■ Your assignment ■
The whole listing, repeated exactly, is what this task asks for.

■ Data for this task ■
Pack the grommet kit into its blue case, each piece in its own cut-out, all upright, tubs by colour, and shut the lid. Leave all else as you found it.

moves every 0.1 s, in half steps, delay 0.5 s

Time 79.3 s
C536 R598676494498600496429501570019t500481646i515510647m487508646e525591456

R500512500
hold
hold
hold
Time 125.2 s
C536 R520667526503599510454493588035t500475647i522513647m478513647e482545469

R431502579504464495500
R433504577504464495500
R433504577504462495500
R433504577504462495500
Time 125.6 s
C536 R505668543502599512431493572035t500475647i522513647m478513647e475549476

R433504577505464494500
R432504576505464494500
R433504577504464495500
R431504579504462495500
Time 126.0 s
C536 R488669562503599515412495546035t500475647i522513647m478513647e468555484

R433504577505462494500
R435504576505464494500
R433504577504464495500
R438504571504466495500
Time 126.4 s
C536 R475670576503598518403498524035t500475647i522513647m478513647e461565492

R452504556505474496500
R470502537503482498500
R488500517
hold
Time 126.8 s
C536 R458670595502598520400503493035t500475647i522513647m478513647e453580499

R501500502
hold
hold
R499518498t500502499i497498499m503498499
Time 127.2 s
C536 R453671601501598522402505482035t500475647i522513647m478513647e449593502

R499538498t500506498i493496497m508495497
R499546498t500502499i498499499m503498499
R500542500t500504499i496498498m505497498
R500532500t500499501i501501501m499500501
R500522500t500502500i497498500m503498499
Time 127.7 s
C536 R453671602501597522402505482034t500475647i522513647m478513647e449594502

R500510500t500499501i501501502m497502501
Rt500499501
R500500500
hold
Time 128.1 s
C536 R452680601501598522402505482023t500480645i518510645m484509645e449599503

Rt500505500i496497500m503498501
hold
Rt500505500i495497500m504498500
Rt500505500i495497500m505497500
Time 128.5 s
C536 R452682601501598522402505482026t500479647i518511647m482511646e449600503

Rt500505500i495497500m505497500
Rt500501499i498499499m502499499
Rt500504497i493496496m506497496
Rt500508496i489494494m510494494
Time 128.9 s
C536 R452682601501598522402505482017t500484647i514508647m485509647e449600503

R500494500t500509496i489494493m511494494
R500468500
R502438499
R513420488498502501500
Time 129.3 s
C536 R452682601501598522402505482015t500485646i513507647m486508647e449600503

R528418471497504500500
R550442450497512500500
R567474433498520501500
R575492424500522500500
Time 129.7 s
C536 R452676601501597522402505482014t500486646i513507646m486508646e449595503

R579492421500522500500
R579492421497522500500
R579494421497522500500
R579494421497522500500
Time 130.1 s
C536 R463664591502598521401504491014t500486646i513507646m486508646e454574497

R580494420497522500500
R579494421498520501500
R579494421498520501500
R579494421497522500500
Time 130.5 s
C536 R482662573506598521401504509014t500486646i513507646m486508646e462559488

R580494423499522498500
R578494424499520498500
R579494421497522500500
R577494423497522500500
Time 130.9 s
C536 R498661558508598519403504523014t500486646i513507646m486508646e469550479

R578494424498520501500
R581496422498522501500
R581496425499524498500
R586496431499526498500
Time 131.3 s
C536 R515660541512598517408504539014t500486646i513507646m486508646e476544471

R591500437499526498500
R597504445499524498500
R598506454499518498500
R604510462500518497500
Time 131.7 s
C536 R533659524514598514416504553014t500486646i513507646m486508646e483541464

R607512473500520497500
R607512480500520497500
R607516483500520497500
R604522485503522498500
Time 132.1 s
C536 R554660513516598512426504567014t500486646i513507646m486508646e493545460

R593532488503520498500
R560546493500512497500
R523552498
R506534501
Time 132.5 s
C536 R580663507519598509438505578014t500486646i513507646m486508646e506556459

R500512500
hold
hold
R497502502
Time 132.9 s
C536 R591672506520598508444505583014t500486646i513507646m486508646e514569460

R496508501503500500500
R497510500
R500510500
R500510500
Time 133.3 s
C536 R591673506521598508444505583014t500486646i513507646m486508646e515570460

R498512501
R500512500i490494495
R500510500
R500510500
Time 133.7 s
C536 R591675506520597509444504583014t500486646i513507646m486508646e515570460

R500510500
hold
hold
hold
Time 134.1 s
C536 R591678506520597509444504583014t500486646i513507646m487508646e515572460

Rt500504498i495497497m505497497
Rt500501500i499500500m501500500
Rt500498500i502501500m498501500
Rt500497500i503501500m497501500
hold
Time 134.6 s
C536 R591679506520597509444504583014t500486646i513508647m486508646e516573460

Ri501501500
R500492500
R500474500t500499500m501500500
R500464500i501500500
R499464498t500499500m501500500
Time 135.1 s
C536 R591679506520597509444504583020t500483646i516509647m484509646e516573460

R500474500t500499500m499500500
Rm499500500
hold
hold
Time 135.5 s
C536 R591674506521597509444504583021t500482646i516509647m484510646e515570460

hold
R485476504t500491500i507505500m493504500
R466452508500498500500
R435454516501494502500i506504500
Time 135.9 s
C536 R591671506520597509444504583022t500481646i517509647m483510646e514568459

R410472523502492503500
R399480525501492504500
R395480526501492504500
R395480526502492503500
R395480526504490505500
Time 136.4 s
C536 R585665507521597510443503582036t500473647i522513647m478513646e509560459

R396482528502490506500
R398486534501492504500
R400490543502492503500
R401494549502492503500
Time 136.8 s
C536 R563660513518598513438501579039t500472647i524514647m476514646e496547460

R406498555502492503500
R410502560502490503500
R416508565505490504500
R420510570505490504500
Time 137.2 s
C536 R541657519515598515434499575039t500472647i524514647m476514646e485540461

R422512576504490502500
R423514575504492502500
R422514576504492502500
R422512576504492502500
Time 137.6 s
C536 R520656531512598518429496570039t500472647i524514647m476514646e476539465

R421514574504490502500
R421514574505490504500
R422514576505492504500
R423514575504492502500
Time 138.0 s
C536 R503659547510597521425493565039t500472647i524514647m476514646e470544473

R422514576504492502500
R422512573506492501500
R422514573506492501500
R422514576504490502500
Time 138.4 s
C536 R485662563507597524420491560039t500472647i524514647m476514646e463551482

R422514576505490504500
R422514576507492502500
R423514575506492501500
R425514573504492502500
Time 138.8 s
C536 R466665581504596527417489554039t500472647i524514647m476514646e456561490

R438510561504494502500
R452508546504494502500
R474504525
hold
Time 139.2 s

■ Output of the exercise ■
Pack the grommet kit into its blue case, each piece in its own cut-out, all upright, tubs by colour, and shut the lid. Leave all else as you found it.

moves every 0.1 s, in half steps, delay 0.5 s

Time 79.3 s
C536 R598676494498600496429501570019t500481646i515510647m487508646e525591456

R500512500
hold
hold
hold
Time 125.2 s
C536 R520667526503599510454493588035t500475647i522513647m478513647e482545469

R431502579504464495500
R433504577504464495500
R433504577504462495500
R433504577504462495500
Time 125.6 s
C536 R505668543502599512431493572035t500475647i522513647m478513647e475549476

R433504577505464494500
R432504576505464494500
R433504577504464495500
R431504579504462495500
Time 126.0 s
C536 R488669562503599515412495546035t500475647i522513647m478513647e468555484

R433504577505462494500
R435504576505464494500
R433504577504464495500
R438504571504466495500
Time 126.4 s
C536 R475670576503598518403498524035t500475647i522513647m478513647e461565492

R452504556505474496500
R470502537503482498500
R488500517
hold
Time 126.8 s
C536 R458670595502598520400503493035t500475647i522513647m478513647e453580499

R501500502
hold
hold
R499518498t500502499i497498499m503498499
Time 127.2 s
C536 R453671601501598522402505482035t500475647i522513647m478513647e449593502

R499538498t500506498i493496497m508495497
R499546498t500502499i498499499m503498499
R500542500t500504499i496498498m505497498
R500532500t500499501i501501501m499500501
R500522500t500502500i497498500m503498499
Time 127.7 s
C536 R453671602501597522402505482034t500475647i522513647m478513647e449594502

R500510500t500499501i501501502m497502501
Rt500499501
R500500500
hold
Time 128.1 s
C536 R452680601501598522402505482023t500480645i518510645m484509645e449599503

Rt500505500i496497500m503498501
hold
Rt500505500i495497500m504498500
Rt500505500i495497500m505497500
Time 128.5 s
C536 R452682601501598522402505482026t500479647i518511647m482511646e449600503

Rt500505500i495497500m505497500
Rt500501499i498499499m502499499
Rt500504497i493496496m506497496
Rt500508496i489494494m510494494
Time 128.9 s
C536 R452682601501598522402505482017t500484647i514508647m485509647e449600503

R500494500t500509496i489494493m511494494
R500468500
R502438499
R513420488498502501500
Time 129.3 s
C536 R452682601501598522402505482015t500485646i513507647m486508647e449600503

R528418471497504500500
R550442450497512500500
R567474433498520501500
R575492424500522500500
Time 129.7 s
C536 R452676601501597522402505482014t500486646i513507646m486508646e449595503

R579492421500522500500
R579492421497522500500
R579494421497522500500
R579494421497522500500
Time 130.1 s
C536 R463664591502598521401504491014t500486646i513507646m486508646e454574497

R580494420497522500500
R579494421498520501500
R579494421498520501500
R579494421497522500500
Time 130.5 s
C536 R482662573506598521401504509014t500486646i513507646m486508646e462559488

R580494423499522498500
R578494424499520498500
R579494421497522500500
R577494423497522500500
Time 130.9 s
C536 R498661558508598519403504523014t500486646i513507646m486508646e469550479

R578494424498520501500
R581496422498522501500
R581496425499524498500
R586496431499526498500
Time 131.3 s
C536 R515660541512598517408504539014t500486646i513507646m486508646e476544471

R591500437499526498500
R597504445499524498500
R598506454499518498500
R604510462500518497500
Time 131.7 s
C536 R533659524514598514416504553014t500486646i513507646m486508646e483541464

R607512473500520497500
R607512480500520497500
R607516483500520497500
R604522485503522498500
Time 132.1 s
C536 R554660513516598512426504567014t500486646i513507646m486508646e493545460

R593532488503520498500
R560546493500512497500
R523552498
R506534501
Time 132.5 s
C536 R580663507519598509438505578014t500486646i513507646m486508646e506556459

R500512500
hold
hold
R497502502
Time 132.9 s
C536 R591672506520598508444505583014t500486646i513507646m486508646e514569460

R496508501503500500500
R497510500
R500510500
R500510500
Time 133.3 s
C536 R591673506521598508444505583014t500486646i513507646m486508646e515570460

R498512501
R500512500i490494495
R500510500
R500510500
Time 133.7 s
C536 R591675506520597509444504583014t500486646i513507646m486508646e515570460

R500510500
hold
hold
hold
Time 134.1 s
C536 R591678506520597509444504583014t500486646i513507646m487508646e515572460

Rt500504498i495497497m505497497
Rt500501500i499500500m501500500
Rt500498500i502501500m498501500
Rt500497500i503501500m497501500
hold
Time 134.6 s
C536 R591679506520597509444504583014t500486646i513508647m486508646e516573460

Ri501501500
R500492500
R500474500t500499500m501500500
R500464500i501500500
R499464498t500499500m501500500
Time 135.1 s
C536 R591679506520597509444504583020t500483646i516509647m484509646e516573460

R500474500t500499500m499500500
Rm499500500
hold
hold
Time 135.5 s
C536 R591674506521597509444504583021t500482646i516509647m484510646e515570460

hold
R485476504t500491500i507505500m493504500
R466452508500498500500
R435454516501494502500i506504500
Time 135.9 s
C536 R591671506520597509444504583022t500481646i517509647m483510646e514568459

R410472523502492503500
R399480525501492504500
R395480526501492504500
R395480526502492503500
R395480526504490505500
Time 136.4 s
C536 R585665507521597510443503582036t500473647i522513647m478513646e509560459

R396482528502490506500
R398486534501492504500
R400490543502492503500
R401494549502492503500
Time 136.8 s
C536 R563660513518598513438501579039t500472647i524514647m476514646e496547460

R406498555502492503500
R410502560502490503500
R416508565505490504500
R420510570505490504500
Time 137.2 s
C536 R541657519515598515434499575039t500472647i524514647m476514646e485540461

R422512576504490502500
R423514575504492502500
R422514576504492502500
R422512576504492502500
Time 137.6 s
C536 R520656531512598518429496570039t500472647i524514647m476514646e476539465

R421514574504490502500
R421514574505490504500
R422514576505492504500
R423514575504492502500
Time 138.0 s
C536 R503659547510597521425493565039t500472647i524514647m476514646e470544473

R422514576504492502500
R422512573506492501500
R422514573506492501500
R422514576504490502500
Time 138.4 s
C536 R485662563507597524420491560039t500472647i524514647m476514646e463551482

R422514576505490504500
R422514576507492502500
R423514575506492501500
R425514573504492502500
Time 138.8 s
C536 R466665581504596527417489554039t500472647i524514647m476514646e456561490

R438510561504494502500
R452508546504494502500
R474504525
hold
Time 139.2 s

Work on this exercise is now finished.